Roussillon Wines
Call it strange, yet I often think of Eric Aracil, export manage for Wines of the Roussillon as a “witch doctor” of sorts. The reason I say this is because he knows every herb in the Roussillon. He also knows volumes about every kind of soil in the region and how it shapes the wine.
This is why it’s so much fun to go on excursion with him—to explore the nuances of Roussillon.
That thought stayed with me from the moment we left Hôtel Mercure Perpignan Centre early in the morning, and it defined the entire day.
The night before had already set the tone. Dinner at Restaurant Le Vienne was delicious and precise—house-smoked salmon, cod, and a series of bright, high-acid white wines that reminded me how well this region handles freshness despite its reputation for power.
By 8:30 a.m. the next morning, I was energized. The weather had shifted dramatically—hail the night before, clear sun in the morning—and everyone dressed accordingly.
I wore summer clothes in late April, but carried a heavy coat and umbrella, which turned out to be the correct instinct.
In the Roussillon, the weather is not a backdrop. It’s a participant.

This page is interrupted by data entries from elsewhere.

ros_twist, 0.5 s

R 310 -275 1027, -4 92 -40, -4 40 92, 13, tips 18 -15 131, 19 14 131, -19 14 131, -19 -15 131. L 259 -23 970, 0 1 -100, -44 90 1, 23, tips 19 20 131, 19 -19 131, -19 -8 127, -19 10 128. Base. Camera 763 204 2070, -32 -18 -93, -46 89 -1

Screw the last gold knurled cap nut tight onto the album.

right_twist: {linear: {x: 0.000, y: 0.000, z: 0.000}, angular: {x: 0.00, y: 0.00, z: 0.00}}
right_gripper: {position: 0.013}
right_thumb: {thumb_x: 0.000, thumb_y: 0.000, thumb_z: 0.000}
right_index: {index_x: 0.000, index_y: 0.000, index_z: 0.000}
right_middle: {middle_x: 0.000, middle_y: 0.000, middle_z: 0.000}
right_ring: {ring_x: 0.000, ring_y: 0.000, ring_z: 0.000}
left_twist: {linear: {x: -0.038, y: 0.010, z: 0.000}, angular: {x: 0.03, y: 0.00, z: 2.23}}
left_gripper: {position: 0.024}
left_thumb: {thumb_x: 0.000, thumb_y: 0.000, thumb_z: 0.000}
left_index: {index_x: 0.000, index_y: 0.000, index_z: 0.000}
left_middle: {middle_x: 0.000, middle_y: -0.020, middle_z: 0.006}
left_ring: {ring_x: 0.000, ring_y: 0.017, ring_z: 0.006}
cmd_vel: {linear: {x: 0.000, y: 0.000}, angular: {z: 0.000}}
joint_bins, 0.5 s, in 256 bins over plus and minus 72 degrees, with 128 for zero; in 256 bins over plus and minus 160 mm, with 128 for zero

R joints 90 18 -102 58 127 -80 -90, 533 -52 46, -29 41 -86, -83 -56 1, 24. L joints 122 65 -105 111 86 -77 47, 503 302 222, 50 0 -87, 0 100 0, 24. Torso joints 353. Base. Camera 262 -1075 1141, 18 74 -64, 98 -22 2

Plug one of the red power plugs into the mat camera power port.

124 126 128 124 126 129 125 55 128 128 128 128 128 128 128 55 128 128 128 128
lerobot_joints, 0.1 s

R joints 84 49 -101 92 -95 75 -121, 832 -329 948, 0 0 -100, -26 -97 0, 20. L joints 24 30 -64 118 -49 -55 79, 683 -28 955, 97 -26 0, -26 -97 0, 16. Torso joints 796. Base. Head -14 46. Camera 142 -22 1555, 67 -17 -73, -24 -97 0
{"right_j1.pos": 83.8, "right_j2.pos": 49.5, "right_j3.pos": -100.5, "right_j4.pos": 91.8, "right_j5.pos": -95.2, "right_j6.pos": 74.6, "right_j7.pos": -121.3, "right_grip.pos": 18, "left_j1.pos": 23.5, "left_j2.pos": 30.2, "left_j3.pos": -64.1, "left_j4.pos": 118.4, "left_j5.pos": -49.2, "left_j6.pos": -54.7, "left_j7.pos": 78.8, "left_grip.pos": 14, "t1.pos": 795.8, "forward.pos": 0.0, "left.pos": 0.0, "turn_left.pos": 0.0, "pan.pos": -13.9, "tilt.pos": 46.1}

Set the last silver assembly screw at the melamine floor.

Our group, the Association of Wine Educators, included wine educators from around the world. We turned out to be a collection of geeky types and more mainstream types, yet we all took notes carefully, listened closely, and discussed the wines with intention.
As we drove into the Vallée de l’Agly, Eric narrated the passing landscape in his measured, deliberate rhythm. He would point out apricot trees, slopes, exposures, and most importantly, soils.
Black schist. White schist. Red schist. Gneiss. Limestone. Sometimes layered together in ways that seemed almost geological improvisation.
Eric notices things most people walk past. A tiny herb, barely visible against the rock, could become a thirty-minute explanation. Not because of the plant itself, but because of what it represents.
This could mean how it reflects the soil, the moisture, the stress of the vine.
That’s why I think of him as a “witch doctor.” Not in a mystical sense, but in the way he understands the relationship between land and outcome with an instinctive precision.
At several points, he pulled us off the road to have us smell the herbs growing between jagged rocks. The ground was uneven, the edges sharp, and the drops nearby were real.
But that’s also the point. This is not a controlled environment. The landscape is dramatic—mountains pushing upward, some still snow-capped in April, under a sky that can turn without warning.
It remains my favorite landscape in the world because it feels alive.
Untamed. Slightly unpredictable.
At Domaine Chapoutier, we were hosted by Aurélien Capel, whose quiet presence contrasted with the scale of the estate. Soft-spoken, composed, and understated, he led the visit without drawing attention to himself.
In the Chapoutier vineyard, Eric said something I interpreted to mean that when you taste the texture of a wine, you are tasting the texture of the rock. I could have misunderstood him, so this is my interpretation not a direct quote.
I believe he also said that when you look at a rock, you can imagine the texture of the wine.
Whether or not this holds up under scientific scrutiny, it felt true in practice.
We continued through Cassagnes and Caramany, where the terrain shifts constantly—rocky, exposed, almost severe in places.
Lunch were sandwiches enjoyed under the Ansignan Aqueduct, a massive Roman structure still standing after two thousand years.
At Les Vignerons de Maury, expectations shifted again.
Cooperatives are often associated with volume over quality, but the wines here challenged that assumption. The reds, particularly from local varieties like Carignan and Grenache, showed depth and structure, while the fortified Maury wines maintained balance without tipping into excess sweetness.
By the time we reached Domaine Cazes, the tone had changed slightly. The tasting was efficient, focused, and by dinner at La Table d’Aimé, the group had shifted from analysis to reflection and a discussion of this fantastic insightful day.
It had been a full day, but what stayed with me was not just the wines or even the producers.
It was the interplay between landscape, weather, soil, and the delicious wines it creates.